A Yiddish translation with illustrations was published by Michael Adam (Zürich, 1546; Prague, 1607; Amsterdam, 1661); it was later revised by Menahem ben Solomon ha-Levi, and published under the title Keter Torah (Amsterdam, 1743). Another Latin translation, with Tam ibn Yahya's preface, was published by Joseph Gagnier (Oxford, 1706); a French translation of Kyberus' Latin supplement by F. de Belleforest was published in Gilbert Génébrard's French translation of Josephus (Paris, 1609). An abstract was made in southern Italy, about 1150, by Jerahmeel ben Solomon and the translation of a portion by Moses Gaster, in The Chronicles of Jerahmeel. Another abstract, made in 1161 by Abraham ibn Daud and used as the third book of his Sefer Seder ha-Qabbalah was published (Mantua, 1513; Venice, 1545; Basel, 1580, etc.), with Münster's Latin translation, at Worms (1529) and Basel (1559).

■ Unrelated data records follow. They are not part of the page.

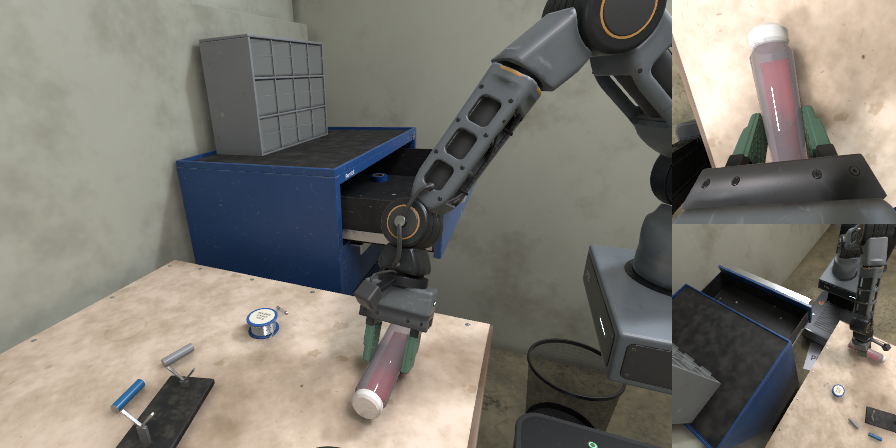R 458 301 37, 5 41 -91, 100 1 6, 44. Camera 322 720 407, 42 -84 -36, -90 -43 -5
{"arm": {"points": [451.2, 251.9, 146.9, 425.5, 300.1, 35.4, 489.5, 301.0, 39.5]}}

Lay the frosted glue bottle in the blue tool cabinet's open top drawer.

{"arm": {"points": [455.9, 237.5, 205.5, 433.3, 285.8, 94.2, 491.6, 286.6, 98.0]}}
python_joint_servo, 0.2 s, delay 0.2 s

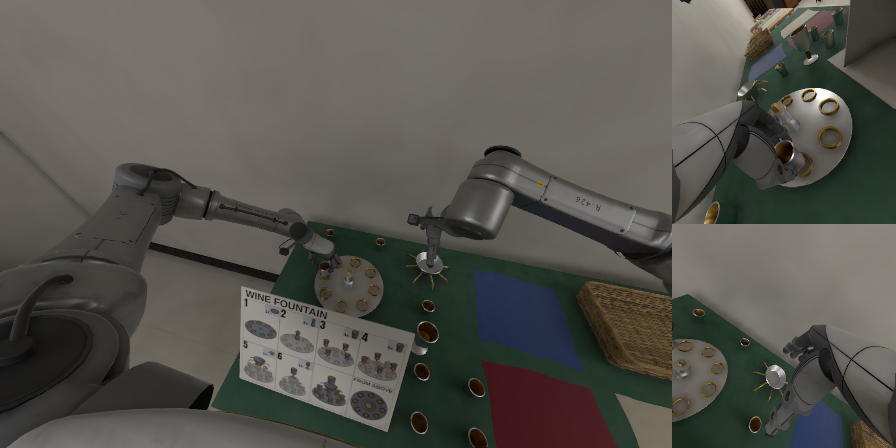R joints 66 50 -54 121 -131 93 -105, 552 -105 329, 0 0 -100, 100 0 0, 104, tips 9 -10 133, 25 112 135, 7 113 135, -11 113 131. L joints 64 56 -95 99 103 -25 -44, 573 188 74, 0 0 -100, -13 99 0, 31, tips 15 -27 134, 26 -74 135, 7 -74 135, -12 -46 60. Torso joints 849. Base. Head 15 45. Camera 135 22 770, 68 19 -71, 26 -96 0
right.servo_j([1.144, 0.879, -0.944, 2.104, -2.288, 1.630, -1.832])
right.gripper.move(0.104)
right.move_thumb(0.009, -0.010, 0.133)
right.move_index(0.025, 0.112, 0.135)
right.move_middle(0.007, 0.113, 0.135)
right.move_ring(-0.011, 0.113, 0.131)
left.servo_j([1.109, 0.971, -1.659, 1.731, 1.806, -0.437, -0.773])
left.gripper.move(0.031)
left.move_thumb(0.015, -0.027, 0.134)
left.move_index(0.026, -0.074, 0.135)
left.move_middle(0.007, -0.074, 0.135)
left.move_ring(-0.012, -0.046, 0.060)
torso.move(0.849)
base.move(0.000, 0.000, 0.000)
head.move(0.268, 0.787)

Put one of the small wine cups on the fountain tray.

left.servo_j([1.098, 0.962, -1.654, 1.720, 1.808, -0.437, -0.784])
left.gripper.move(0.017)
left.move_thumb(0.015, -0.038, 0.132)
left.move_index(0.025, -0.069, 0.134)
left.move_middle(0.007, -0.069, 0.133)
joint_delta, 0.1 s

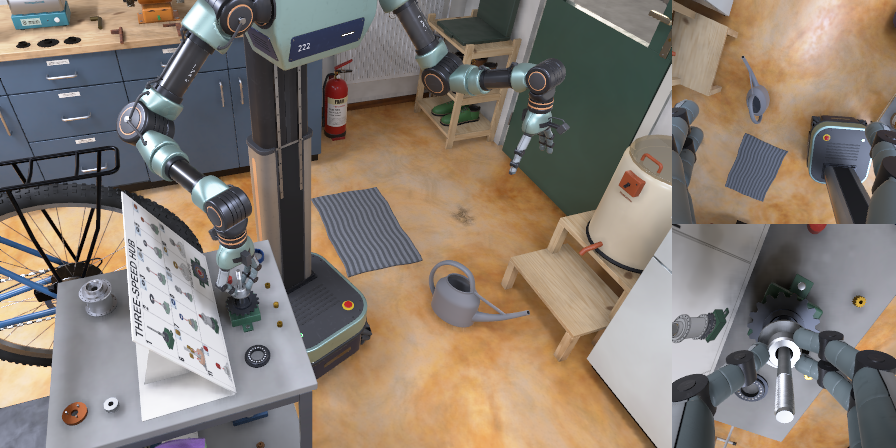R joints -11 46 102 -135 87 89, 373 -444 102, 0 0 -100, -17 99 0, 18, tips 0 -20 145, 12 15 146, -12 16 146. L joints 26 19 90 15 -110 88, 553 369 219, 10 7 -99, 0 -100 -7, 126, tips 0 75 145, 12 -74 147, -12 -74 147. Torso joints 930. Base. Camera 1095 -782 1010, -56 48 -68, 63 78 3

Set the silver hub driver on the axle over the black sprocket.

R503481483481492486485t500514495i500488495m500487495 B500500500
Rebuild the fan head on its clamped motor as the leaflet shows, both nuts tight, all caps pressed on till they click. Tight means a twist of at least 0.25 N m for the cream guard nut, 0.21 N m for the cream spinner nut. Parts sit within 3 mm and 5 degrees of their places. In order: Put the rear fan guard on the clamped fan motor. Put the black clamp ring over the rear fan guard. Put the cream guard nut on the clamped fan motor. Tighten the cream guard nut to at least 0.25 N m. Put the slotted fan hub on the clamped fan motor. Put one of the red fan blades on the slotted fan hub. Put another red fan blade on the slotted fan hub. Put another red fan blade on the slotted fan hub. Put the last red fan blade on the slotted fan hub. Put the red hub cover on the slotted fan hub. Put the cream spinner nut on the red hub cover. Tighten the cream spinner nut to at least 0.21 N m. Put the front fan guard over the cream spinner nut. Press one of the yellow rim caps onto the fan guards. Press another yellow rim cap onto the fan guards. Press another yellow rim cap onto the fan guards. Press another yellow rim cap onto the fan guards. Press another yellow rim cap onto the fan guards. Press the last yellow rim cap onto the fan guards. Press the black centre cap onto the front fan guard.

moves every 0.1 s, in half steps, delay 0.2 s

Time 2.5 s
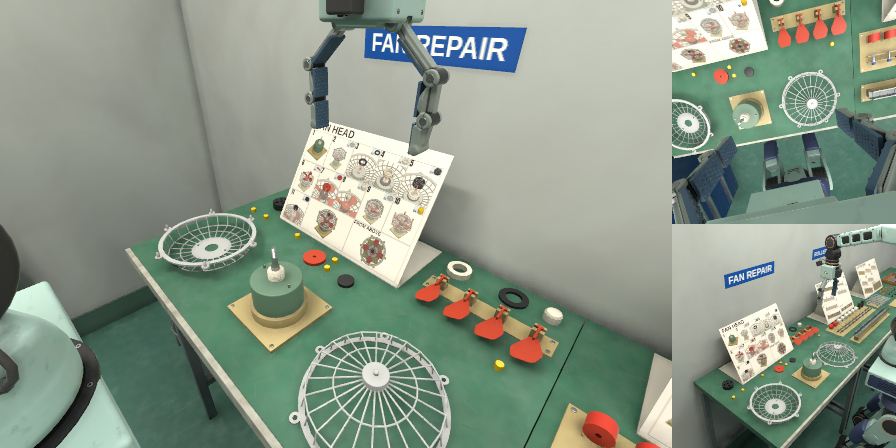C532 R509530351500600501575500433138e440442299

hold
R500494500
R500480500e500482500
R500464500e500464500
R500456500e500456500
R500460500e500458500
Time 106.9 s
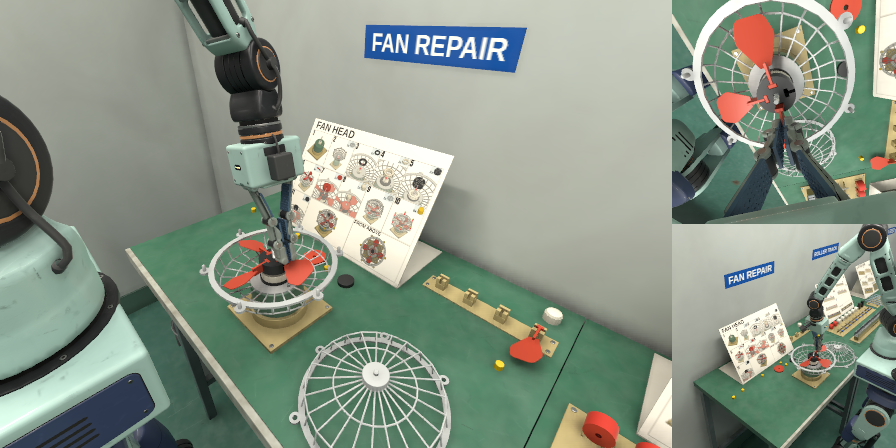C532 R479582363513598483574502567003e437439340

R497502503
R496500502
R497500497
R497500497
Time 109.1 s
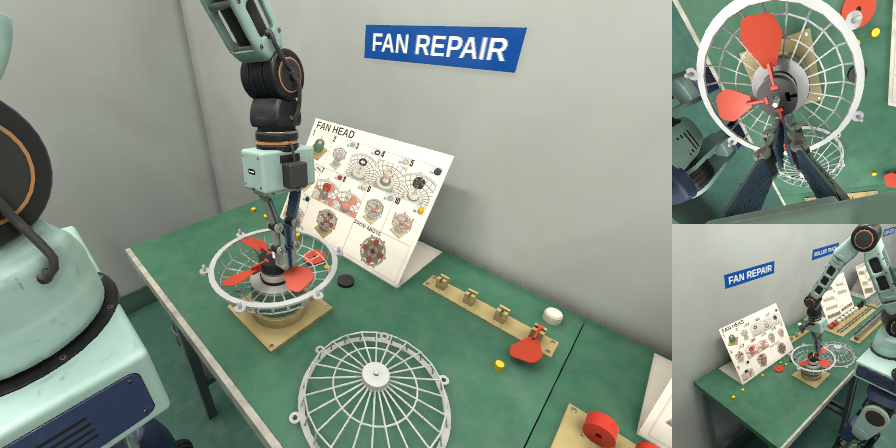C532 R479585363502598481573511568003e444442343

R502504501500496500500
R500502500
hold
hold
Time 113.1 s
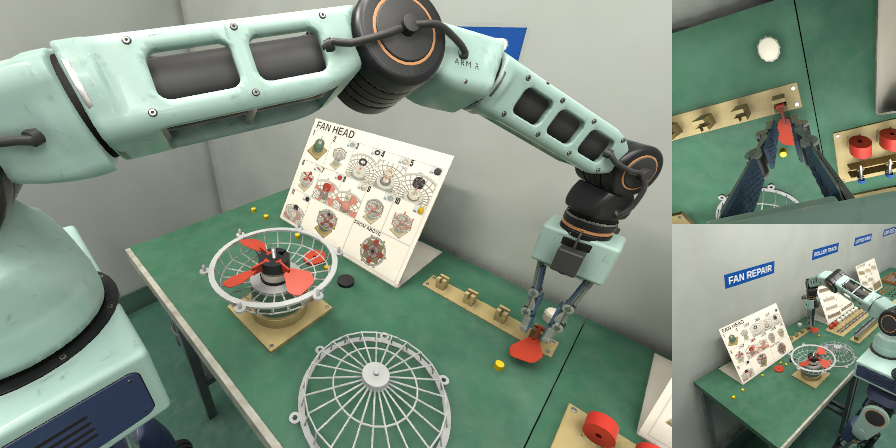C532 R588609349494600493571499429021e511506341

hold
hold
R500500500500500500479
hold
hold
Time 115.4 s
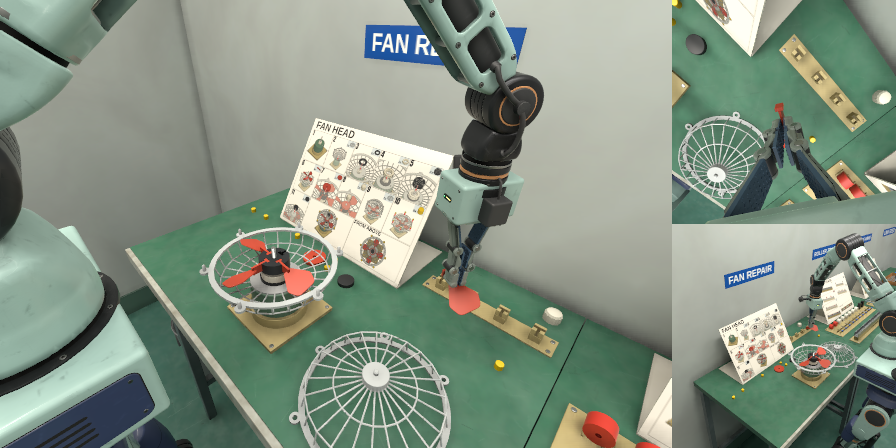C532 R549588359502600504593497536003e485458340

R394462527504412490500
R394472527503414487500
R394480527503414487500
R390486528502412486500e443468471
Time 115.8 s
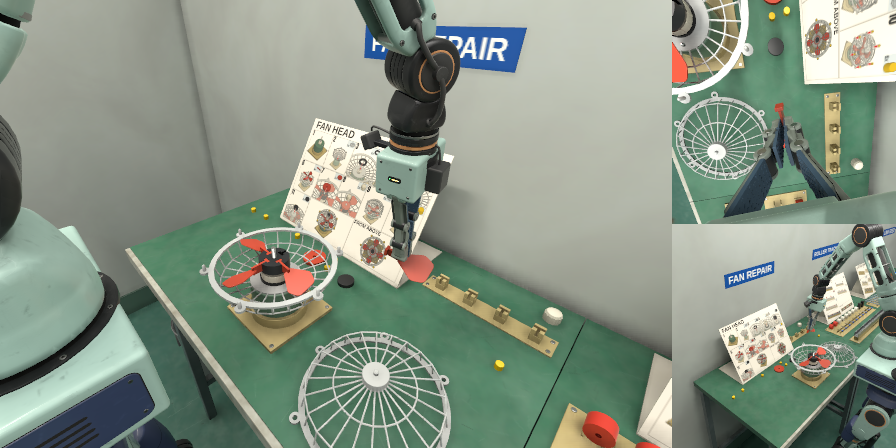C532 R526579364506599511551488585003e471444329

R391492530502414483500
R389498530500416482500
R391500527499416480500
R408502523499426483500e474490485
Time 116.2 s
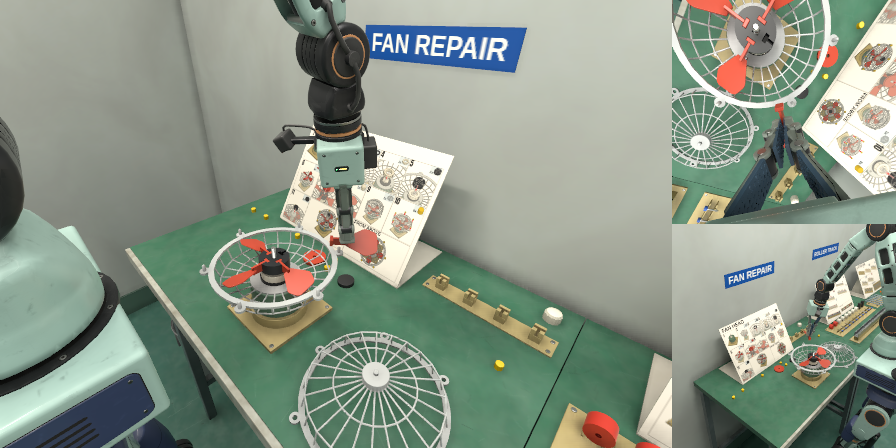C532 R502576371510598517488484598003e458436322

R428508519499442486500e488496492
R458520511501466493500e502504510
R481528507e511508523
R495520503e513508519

An English translation of this abstract was made by Peter Morvyn (London, 1558, 1561, 1575, 1608). A Yiddish compendium by Edel bat Moses was published in Kraków in 1670; the oldest German extract, under the title "Joseppi Jüdische Historien" (author not known) is described in Wolf, "Bibl. Hebr." (iii. 389). Some short extracts, in German, are given in Joseph Zedner, Auswahl aus Hebräischen Schriftstellern (pp. 16 et seq.), and in Winter and Wünsche, Die Jüdische Litteratur. (iii. 310 et seq.).

In November 2022, Bowman released his English translation of Sepher Yosippon, which is a translation of David Flusser's critical edition of the text.